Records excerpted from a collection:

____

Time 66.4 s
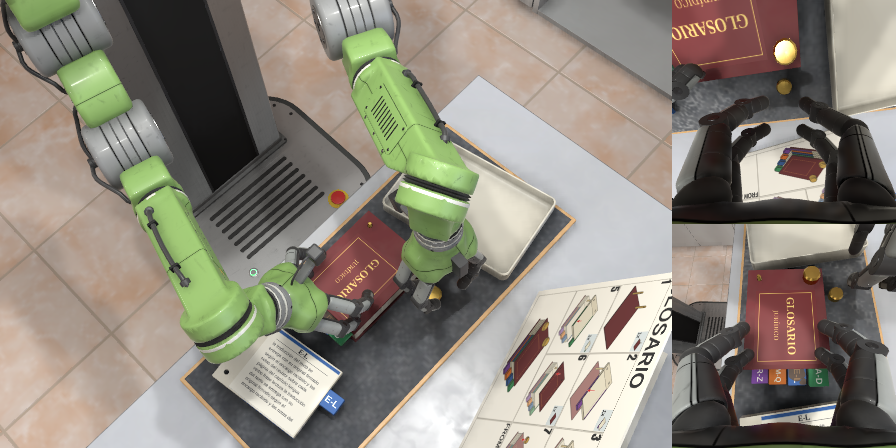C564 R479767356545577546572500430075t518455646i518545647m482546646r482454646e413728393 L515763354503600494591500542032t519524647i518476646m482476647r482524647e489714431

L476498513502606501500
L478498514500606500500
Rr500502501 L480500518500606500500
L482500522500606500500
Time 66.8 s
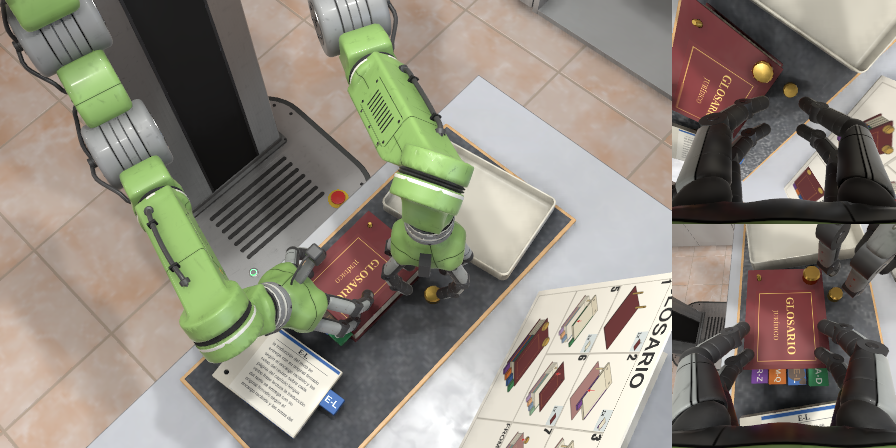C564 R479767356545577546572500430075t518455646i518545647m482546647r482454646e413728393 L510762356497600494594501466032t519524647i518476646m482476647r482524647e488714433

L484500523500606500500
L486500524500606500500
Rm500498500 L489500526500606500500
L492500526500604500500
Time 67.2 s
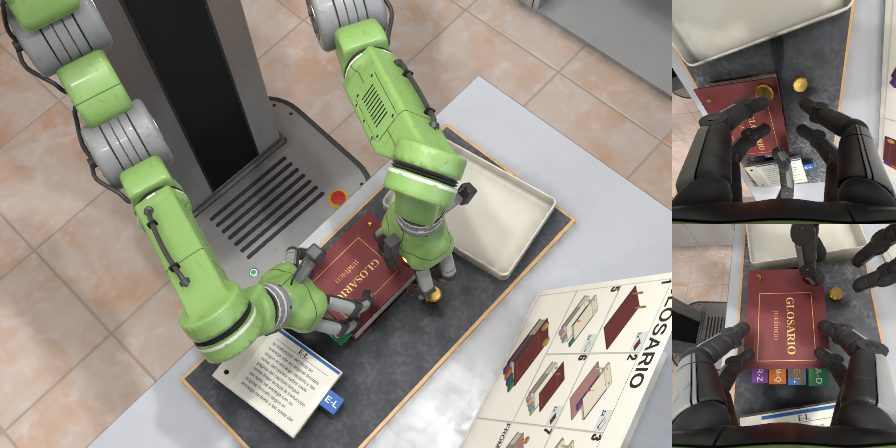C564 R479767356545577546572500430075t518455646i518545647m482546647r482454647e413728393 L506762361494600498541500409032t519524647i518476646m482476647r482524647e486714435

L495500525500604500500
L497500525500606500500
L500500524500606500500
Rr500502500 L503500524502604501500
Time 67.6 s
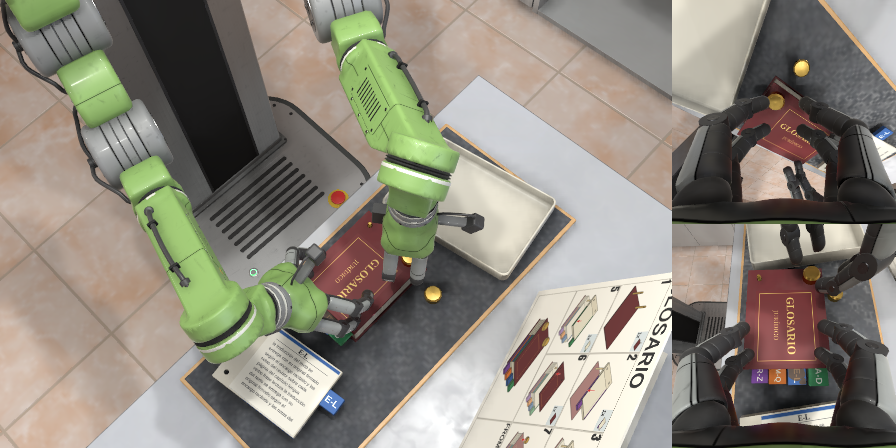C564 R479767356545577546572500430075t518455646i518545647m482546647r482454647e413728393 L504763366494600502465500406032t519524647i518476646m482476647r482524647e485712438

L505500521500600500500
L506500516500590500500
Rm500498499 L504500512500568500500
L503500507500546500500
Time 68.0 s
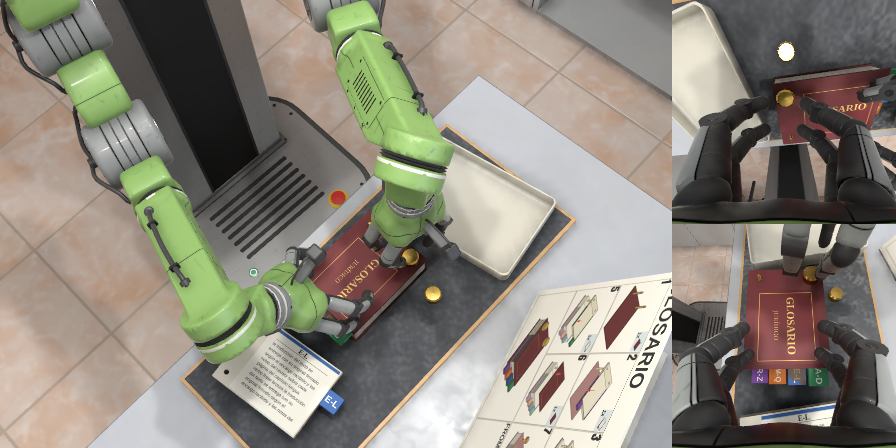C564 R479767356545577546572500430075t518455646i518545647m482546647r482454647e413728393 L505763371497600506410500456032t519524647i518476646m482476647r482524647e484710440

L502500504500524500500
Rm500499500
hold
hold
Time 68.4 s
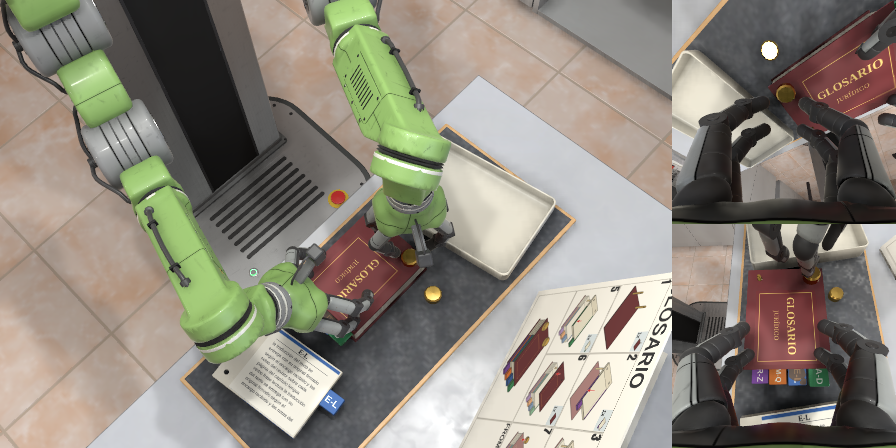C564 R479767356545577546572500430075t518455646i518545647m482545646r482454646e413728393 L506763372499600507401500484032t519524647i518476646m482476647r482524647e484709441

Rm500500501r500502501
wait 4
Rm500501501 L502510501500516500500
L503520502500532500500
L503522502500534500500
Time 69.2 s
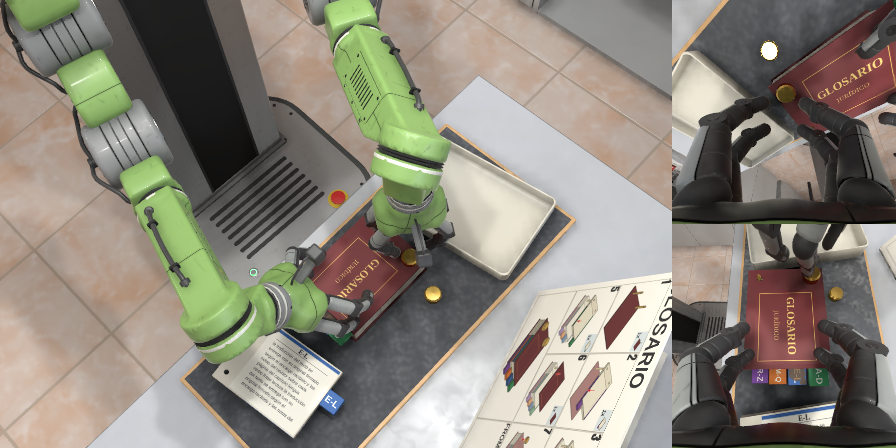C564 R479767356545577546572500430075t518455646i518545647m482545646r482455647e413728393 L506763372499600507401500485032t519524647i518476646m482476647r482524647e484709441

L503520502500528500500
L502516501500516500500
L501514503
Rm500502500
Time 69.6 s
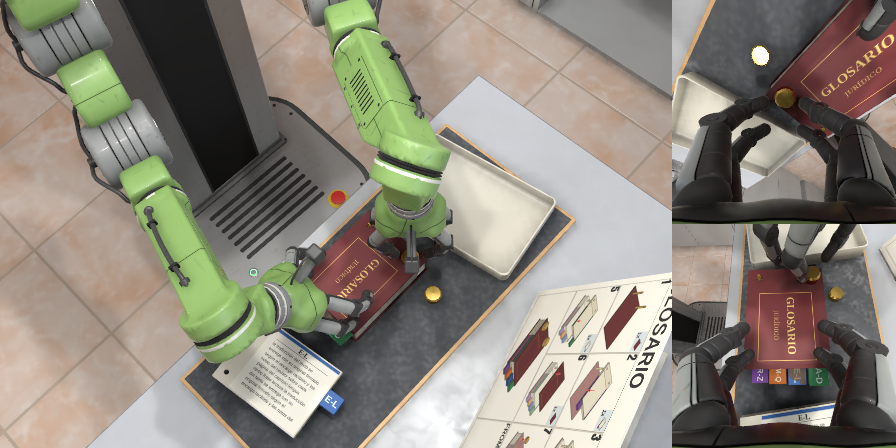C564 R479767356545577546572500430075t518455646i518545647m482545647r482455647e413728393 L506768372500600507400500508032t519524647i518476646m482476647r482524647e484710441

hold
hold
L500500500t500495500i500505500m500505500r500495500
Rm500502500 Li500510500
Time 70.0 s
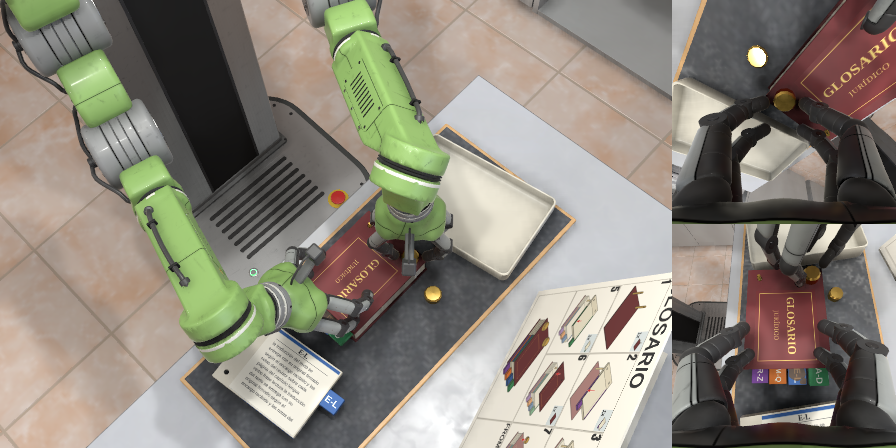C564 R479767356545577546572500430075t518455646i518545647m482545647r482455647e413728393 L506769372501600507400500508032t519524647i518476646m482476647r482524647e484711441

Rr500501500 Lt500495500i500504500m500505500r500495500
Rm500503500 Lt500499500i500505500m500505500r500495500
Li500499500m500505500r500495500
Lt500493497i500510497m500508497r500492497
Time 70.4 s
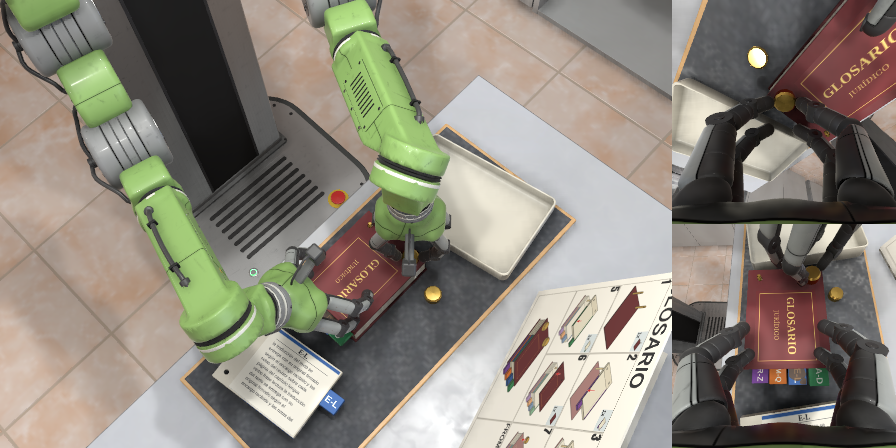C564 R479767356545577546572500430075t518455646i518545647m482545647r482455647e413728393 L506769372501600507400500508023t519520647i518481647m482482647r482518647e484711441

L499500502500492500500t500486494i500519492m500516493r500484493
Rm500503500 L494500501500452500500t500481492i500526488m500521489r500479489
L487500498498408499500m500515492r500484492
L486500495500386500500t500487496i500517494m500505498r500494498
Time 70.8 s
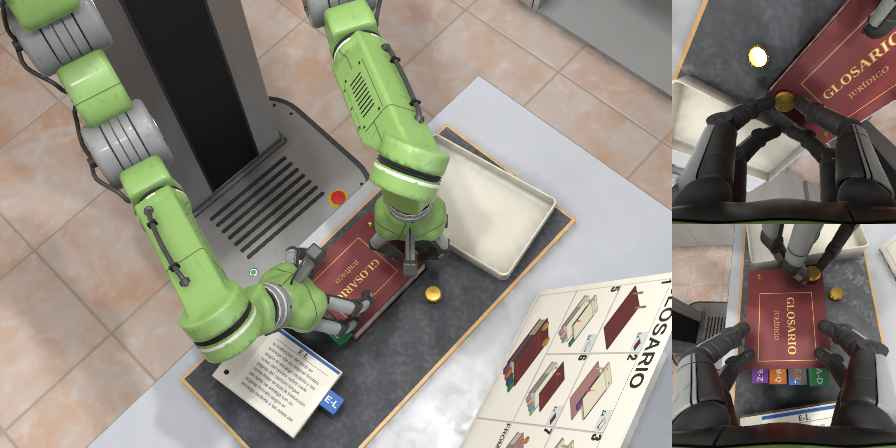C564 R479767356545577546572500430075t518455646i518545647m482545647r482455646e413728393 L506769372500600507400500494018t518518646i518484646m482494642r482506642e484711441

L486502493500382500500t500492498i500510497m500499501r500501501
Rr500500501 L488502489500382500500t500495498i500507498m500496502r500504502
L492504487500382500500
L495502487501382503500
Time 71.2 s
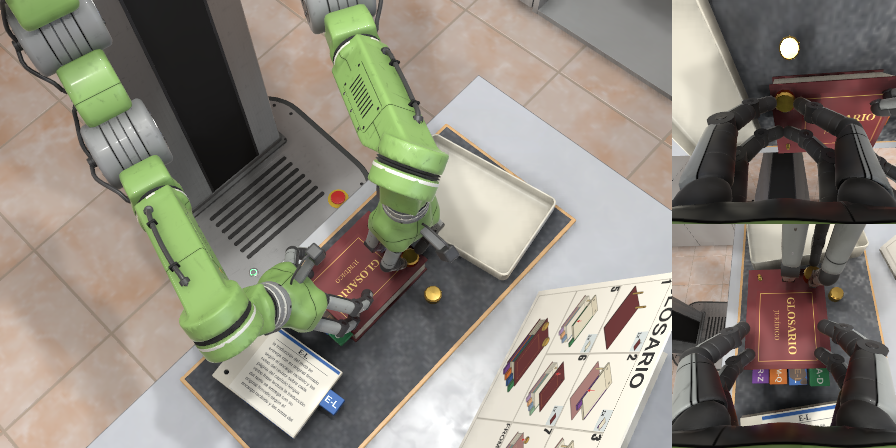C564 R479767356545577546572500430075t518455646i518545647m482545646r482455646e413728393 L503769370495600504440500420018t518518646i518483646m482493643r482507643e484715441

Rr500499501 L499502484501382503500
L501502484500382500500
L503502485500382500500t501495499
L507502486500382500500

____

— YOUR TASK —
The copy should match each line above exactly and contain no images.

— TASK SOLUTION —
Time 66.4 s
C564 R479767356545577546572500430075t518455646i518545647m482546646r482454646e413728393 L515763354503600494591500542032t519524647i518476646m482476647r482524647e489714431

L476498513502606501500
L478498514500606500500
Rr500502501 L480500518500606500500
L482500522500606500500
Time 66.8 s
C564 R479767356545577546572500430075t518455646i518545647m482546647r482454646e413728393 L510762356497600494594501466032t519524647i518476646m482476647r482524647e488714433

L484500523500606500500
L486500524500606500500
Rm500498500 L489500526500606500500
L492500526500604500500
Time 67.2 s
C564 R479767356545577546572500430075t518455646i518545647m482546647r482454647e413728393 L506762361494600498541500409032t519524647i518476646m482476647r482524647e486714435

L495500525500604500500
L497500525500606500500
L500500524500606500500
Rr500502500 L503500524502604501500
Time 67.6 s
C564 R479767356545577546572500430075t518455646i518545647m482546647r482454647e413728393 L504763366494600502465500406032t519524647i518476646m482476647r482524647e485712438

L505500521500600500500
L506500516500590500500
Rm500498499 L504500512500568500500
L503500507500546500500
Time 68.0 s
C564 R479767356545577546572500430075t518455646i518545647m482546647r482454647e413728393 L505763371497600506410500456032t519524647i518476646m482476647r482524647e484710440

L502500504500524500500
Rm500499500
hold
hold
Time 68.4 s
C564 R479767356545577546572500430075t518455646i518545647m482545646r482454646e413728393 L506763372499600507401500484032t519524647i518476646m482476647r482524647e484709441

Rm500500501r500502501
wait 4
Rm500501501 L502510501500516500500
L503520502500532500500
L503522502500534500500
Time 69.2 s
C564 R479767356545577546572500430075t518455646i518545647m482545646r482455647e413728393 L506763372499600507401500485032t519524647i518476646m482476647r482524647e484709441

L503520502500528500500
L502516501500516500500
L501514503
Rm500502500
Time 69.6 s
C564 R479767356545577546572500430075t518455646i518545647m482545647r482455647e413728393 L506768372500600507400500508032t519524647i518476646m482476647r482524647e484710441

hold
hold
L500500500t500495500i500505500m500505500r500495500
Rm500502500 Li500510500
Time 70.0 s
C564 R479767356545577546572500430075t518455646i518545647m482545647r482455647e413728393 L506769372501600507400500508032t519524647i518476646m482476647r482524647e484711441

Rr500501500 Lt500495500i500504500m500505500r500495500
Rm500503500 Lt500499500i500505500m500505500r500495500
Li500499500m500505500r500495500
Lt500493497i500510497m500508497r500492497
Time 70.4 s
C564 R479767356545577546572500430075t518455646i518545647m482545647r482455647e413728393 L506769372501600507400500508023t519520647i518481647m482482647r482518647e484711441

L499500502500492500500t500486494i500519492m500516493r500484493
Rm500503500 L494500501500452500500t500481492i500526488m500521489r500479489
L487500498498408499500m500515492r500484492
L486500495500386500500t500487496i500517494m500505498r500494498
Time 70.8 s
C564 R479767356545577546572500430075t518455646i518545647m482545647r482455646e413728393 L506769372500600507400500494018t518518646i518484646m482494642r482506642e484711441

L486502493500382500500t500492498i500510497m500499501r500501501
Rr500500501 L488502489500382500500t500495498i500507498m500496502r500504502
L492504487500382500500
L495502487501382503500
Time 71.2 s
C564 R479767356545577546572500430075t518455646i518545647m482545646r482455646e413728393 L503769370495600504440500420018t518518646i518483646m482493643r482507643e484715441

Rr500499501 L499502484501382503500
L501502484500382500500
L503502485500382500500t501495499
L507502486500382500500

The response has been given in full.